Ich habe den bayerischen Einbürgerungstest soeben aus reinem Interesse ausgefüllt. Ich bin in Deutschland geboren, 47 Jahre alt, ohne migrativen Hintergrund, habe eine höhere Schulbildung und arbeite im Literaturbereich. Eigentlich sollte ich alle Voraussetzungen erfüllen, sämtliche Fragen korrekt zu beantworten ... aber ich kam unvorbereitet nur auf 90%. Nun gut, ich habe "bestanden" und muss mich somit nicht selbst ausbürgern, aber ich frage mich, wie viel Zeit Asylbewerber und zukünftige Mitbürger haben, um all jenes zu lernen, was mitunter unwichtig ist (z.B. genaue Jahreszahlen historischer Ereignisse, die höchsten von chronologischer Bedeutung der Ursache und Wirkung sind).
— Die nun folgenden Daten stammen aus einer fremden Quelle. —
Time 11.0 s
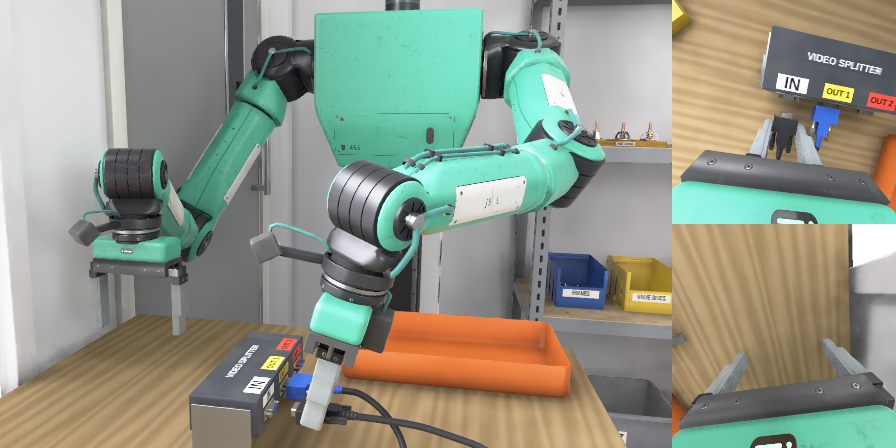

Was ist mit jenen Menschen, die in ihren Heimatländern keine ausreichende Schuldbildung besaßen und somit ihrer eigenen Sprache schriftlich nicht mächtig sind? Wird ihnen das Lehrbuch zur Vorbereitung dieser kulturell-politischen Führerscheinprüfung vorgelesen?
Ich kritisieren zudem, dass es bei vielen Fragen um ehemalige deutsche Diktaturen geht. Welchen Eindruck will man damit politisch Verfolgten vermitteln, die selbst aus einer Diktatur und unter Lebensgefahr entkamen? Will man sie damit abschrecken oder belehren, dass wir in der Lage waren, uns demokratisch, sozial und rechtsstaatlich zu entwickeln - ihre Heimatländer jedoch nicht?
Ich halte diesen Test nicht wirklich für eine Integrationshilfe, sondern eher für eine Selektion, die schlimme historische Erinnerungen weckt. Es sind Menschen wie du und ich, deren "Güte, Anpassungsfähigkeit und Qualität" man nicht auf diese Art an ihrer Merkfähigkeit deutscher Kultur und Geschichte festmachen darf, sondern nur an der Begründung ihres Antrags auf Asyl. Vielleicht wäre es eher angesagt, die Entwicklung und Politik ihrer Heimatländer mit unserer kolonialen Historie in einem Fragekatalog abzugleichen, um ein gegenseitiges Verständnis zu entwickeln, da Solches stets von Solchem kommt.